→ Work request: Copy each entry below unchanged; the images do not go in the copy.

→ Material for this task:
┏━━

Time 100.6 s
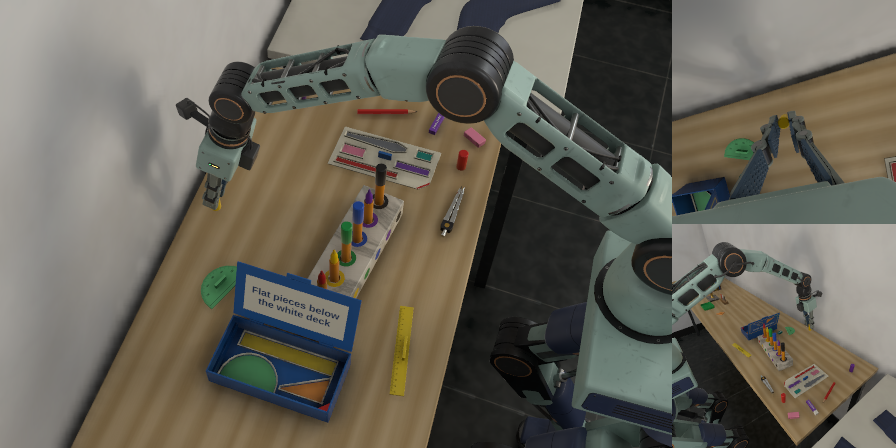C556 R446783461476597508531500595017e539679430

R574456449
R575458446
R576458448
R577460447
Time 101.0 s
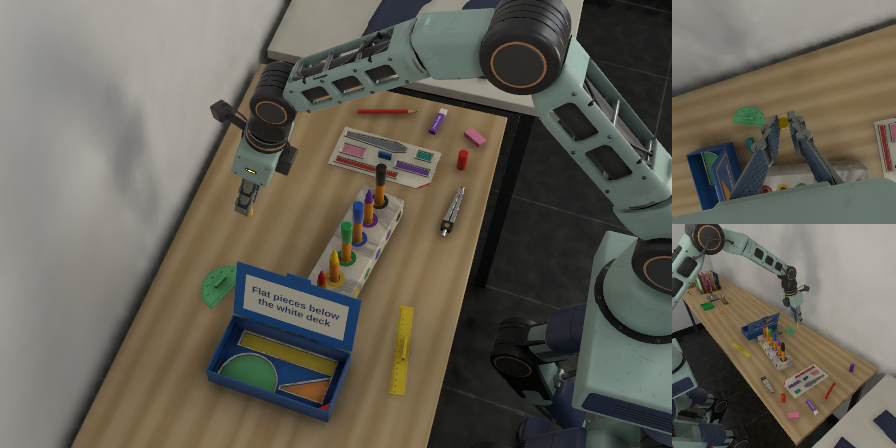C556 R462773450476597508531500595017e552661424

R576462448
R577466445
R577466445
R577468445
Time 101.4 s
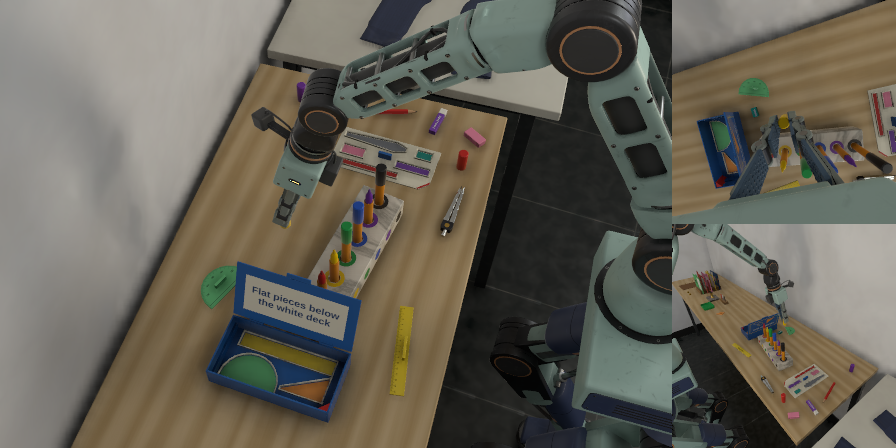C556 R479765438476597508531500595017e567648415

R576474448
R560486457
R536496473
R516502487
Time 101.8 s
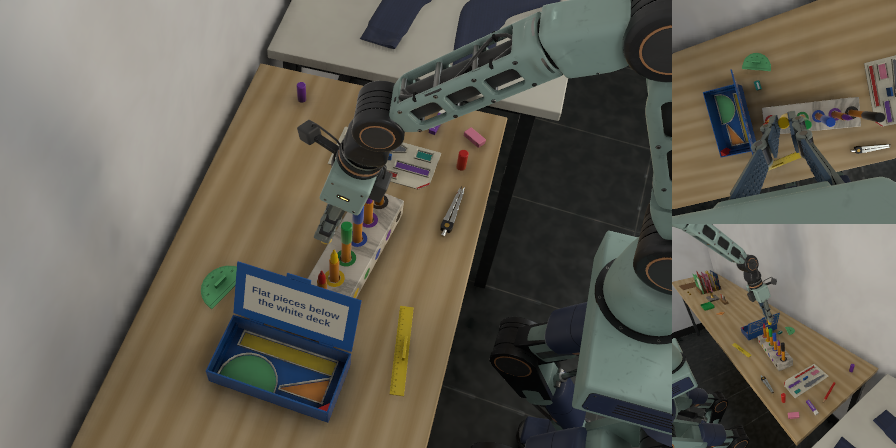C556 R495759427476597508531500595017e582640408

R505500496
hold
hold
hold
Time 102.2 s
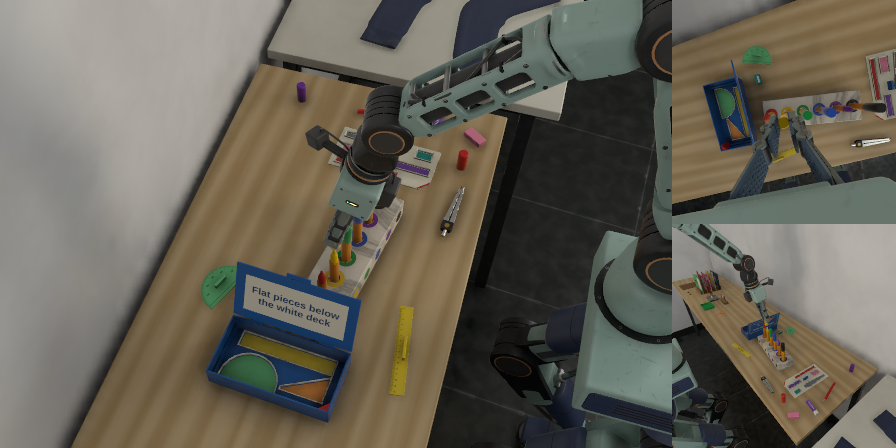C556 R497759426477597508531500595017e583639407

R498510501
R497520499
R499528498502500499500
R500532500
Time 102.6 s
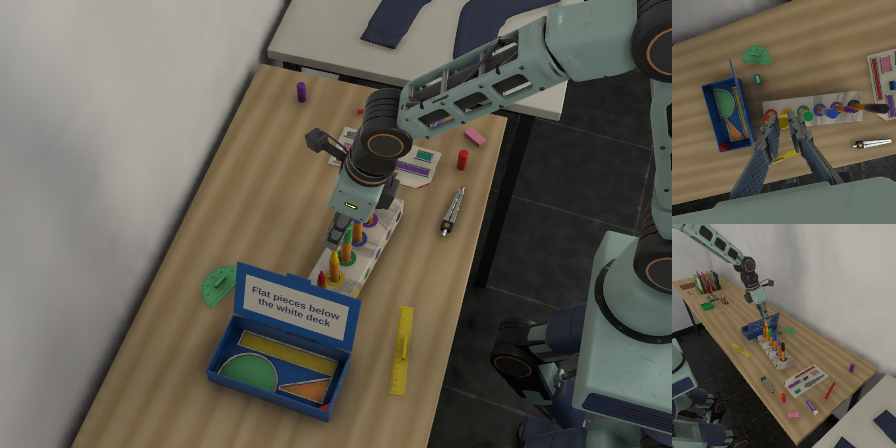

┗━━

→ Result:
Time 100.6 s
C556 R446783461476597508531500595017e539679430

R574456449
R575458446
R576458448
R577460447
Time 101.0 s
C556 R462773450476597508531500595017e552661424

R576462448
R577466445
R577466445
R577468445
Time 101.4 s
C556 R479765438476597508531500595017e567648415

R576474448
R560486457
R536496473
R516502487
Time 101.8 s
C556 R495759427476597508531500595017e582640408

R505500496
hold
hold
hold
Time 102.2 s
C556 R497759426477597508531500595017e583639407

R498510501
R497520499
R499528498502500499500
R500532500
Time 102.6 s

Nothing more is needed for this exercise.